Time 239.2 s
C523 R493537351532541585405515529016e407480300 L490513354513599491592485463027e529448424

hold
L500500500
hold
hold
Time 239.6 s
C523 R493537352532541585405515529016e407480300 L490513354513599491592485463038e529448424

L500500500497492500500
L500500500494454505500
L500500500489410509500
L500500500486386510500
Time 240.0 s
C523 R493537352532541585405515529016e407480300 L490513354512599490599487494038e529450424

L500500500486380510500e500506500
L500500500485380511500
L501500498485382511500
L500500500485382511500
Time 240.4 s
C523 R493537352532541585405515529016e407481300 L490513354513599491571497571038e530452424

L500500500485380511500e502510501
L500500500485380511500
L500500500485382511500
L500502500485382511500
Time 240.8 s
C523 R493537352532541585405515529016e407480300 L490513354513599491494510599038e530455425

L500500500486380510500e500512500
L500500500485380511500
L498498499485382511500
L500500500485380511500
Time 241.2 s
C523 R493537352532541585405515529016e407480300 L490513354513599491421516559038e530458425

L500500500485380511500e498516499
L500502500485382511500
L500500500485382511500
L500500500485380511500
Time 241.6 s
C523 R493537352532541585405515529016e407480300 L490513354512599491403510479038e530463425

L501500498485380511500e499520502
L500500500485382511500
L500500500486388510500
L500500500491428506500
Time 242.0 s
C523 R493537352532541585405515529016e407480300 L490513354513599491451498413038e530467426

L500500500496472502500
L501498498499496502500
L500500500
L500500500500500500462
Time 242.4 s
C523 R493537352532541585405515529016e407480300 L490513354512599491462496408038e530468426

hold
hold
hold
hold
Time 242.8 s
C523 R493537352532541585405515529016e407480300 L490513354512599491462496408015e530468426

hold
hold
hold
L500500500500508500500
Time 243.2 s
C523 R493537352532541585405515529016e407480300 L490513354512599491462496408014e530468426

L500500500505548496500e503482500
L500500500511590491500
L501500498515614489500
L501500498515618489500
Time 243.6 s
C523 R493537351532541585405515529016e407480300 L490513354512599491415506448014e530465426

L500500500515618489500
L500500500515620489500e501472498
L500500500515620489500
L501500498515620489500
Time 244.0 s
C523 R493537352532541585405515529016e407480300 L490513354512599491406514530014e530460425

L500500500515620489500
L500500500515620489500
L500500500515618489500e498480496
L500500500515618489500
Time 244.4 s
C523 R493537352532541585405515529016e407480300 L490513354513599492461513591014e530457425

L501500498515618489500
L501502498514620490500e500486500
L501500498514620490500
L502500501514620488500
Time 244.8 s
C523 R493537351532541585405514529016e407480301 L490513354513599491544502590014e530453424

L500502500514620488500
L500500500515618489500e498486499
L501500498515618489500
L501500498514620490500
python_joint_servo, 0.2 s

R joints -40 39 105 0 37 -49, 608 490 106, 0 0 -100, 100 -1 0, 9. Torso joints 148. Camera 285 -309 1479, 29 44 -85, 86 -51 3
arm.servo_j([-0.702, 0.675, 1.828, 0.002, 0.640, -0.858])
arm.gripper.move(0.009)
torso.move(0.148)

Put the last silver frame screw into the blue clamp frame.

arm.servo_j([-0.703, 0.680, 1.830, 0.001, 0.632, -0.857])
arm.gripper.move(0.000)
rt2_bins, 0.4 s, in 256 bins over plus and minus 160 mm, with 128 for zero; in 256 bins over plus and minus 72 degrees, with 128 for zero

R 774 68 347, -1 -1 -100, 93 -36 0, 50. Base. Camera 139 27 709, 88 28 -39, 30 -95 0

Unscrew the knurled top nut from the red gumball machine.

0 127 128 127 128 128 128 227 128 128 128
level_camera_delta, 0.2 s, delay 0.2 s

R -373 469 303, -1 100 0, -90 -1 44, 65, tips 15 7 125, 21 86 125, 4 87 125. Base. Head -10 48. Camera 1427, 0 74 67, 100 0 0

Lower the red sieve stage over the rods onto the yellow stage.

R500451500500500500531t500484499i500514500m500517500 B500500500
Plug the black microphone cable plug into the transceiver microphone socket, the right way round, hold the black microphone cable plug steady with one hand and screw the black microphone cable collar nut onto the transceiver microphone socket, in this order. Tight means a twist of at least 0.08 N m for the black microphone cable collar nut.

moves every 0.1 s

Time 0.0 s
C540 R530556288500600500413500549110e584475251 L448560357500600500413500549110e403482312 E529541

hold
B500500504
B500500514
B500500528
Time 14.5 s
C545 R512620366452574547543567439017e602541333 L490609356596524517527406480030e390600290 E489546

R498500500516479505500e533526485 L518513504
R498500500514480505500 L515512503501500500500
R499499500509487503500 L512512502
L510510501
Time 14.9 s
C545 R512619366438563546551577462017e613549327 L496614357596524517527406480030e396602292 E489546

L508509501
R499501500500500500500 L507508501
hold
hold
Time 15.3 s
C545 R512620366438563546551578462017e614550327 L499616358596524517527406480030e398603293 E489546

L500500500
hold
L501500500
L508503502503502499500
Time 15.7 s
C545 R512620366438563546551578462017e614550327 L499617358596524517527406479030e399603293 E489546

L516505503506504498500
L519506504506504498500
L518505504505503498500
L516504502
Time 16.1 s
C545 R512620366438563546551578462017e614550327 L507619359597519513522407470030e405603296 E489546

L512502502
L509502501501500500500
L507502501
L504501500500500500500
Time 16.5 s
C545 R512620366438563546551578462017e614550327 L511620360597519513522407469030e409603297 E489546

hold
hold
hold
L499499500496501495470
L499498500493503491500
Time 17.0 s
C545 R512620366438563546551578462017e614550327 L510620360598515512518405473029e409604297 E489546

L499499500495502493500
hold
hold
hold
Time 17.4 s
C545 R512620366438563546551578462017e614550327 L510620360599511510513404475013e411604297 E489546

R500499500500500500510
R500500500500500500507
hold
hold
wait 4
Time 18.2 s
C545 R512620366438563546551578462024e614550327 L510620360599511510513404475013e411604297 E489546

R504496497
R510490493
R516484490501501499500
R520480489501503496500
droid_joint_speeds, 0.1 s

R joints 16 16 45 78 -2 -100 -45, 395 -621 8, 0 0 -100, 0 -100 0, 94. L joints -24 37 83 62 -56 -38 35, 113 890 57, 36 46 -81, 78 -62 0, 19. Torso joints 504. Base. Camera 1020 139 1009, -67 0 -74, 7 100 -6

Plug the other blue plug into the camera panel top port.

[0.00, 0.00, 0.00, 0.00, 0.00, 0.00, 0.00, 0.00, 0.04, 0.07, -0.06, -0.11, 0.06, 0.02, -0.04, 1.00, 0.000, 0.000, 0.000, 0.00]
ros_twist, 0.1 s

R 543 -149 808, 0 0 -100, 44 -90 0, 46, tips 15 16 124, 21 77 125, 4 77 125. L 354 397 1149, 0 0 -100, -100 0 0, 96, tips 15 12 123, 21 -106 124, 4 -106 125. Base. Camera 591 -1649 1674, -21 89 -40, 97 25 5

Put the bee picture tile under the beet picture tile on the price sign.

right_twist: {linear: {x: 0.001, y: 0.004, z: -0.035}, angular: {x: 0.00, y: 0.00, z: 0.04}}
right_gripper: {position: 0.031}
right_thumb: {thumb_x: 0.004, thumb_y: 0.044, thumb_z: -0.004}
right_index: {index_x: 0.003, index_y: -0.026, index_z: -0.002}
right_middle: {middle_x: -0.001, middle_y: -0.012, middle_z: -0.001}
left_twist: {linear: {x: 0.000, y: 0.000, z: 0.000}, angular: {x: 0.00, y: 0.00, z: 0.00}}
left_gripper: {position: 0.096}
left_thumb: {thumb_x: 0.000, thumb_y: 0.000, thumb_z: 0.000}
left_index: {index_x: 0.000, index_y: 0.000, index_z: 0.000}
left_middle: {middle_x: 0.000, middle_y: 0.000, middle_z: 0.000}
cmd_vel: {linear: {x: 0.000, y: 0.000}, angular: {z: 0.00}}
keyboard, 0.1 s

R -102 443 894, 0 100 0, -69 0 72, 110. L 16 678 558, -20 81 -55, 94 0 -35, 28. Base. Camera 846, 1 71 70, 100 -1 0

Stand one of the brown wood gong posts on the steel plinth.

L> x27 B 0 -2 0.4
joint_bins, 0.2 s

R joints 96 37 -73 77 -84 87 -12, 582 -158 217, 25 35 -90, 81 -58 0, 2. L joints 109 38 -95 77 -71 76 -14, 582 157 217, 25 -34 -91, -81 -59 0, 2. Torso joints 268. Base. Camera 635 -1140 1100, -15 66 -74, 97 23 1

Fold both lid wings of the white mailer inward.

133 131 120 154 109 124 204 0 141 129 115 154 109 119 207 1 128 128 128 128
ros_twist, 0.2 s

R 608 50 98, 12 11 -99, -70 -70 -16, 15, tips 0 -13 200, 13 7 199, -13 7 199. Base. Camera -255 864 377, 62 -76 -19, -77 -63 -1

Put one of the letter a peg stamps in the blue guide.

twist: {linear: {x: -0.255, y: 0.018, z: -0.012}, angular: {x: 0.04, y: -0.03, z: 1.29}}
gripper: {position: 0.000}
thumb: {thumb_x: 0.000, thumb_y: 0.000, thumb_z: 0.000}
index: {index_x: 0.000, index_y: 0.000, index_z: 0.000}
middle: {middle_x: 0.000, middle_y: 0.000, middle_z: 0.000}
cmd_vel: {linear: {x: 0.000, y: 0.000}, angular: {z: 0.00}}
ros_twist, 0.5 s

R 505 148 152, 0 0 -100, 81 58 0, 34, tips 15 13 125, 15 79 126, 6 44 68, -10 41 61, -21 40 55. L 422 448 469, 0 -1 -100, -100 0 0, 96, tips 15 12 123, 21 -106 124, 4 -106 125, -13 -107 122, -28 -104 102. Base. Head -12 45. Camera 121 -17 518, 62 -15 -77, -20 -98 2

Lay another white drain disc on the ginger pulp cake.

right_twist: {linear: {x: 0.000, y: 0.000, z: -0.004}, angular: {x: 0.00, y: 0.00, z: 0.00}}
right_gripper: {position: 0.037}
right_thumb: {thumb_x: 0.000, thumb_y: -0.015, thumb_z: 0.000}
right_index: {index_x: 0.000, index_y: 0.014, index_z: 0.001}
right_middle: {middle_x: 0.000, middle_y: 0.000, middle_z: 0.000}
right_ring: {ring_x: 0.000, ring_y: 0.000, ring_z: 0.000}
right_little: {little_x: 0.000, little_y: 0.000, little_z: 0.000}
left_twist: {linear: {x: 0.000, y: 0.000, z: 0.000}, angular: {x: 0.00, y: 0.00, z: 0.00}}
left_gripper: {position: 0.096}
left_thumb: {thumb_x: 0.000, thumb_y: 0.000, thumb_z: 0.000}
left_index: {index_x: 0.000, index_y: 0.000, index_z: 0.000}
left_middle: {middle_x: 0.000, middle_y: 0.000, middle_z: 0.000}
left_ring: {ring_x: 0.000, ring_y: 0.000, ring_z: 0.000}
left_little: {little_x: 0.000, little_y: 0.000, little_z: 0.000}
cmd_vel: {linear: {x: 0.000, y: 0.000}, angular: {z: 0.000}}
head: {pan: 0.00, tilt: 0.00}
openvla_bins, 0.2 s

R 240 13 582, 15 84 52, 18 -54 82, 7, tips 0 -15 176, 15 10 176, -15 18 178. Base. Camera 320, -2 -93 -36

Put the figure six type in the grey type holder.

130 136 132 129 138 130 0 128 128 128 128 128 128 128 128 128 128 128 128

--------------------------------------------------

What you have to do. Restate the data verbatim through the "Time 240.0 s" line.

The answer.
Time 239.2 s
C523 R493537351532541585405515529016e407480300 L490513354513599491592485463027e529448424

hold
L500500500
hold
hold
Time 239.6 s
C523 R493537352532541585405515529016e407480300 L490513354513599491592485463038e529448424

L500500500497492500500
L500500500494454505500
L500500500489410509500
L500500500486386510500
Time 240.0 s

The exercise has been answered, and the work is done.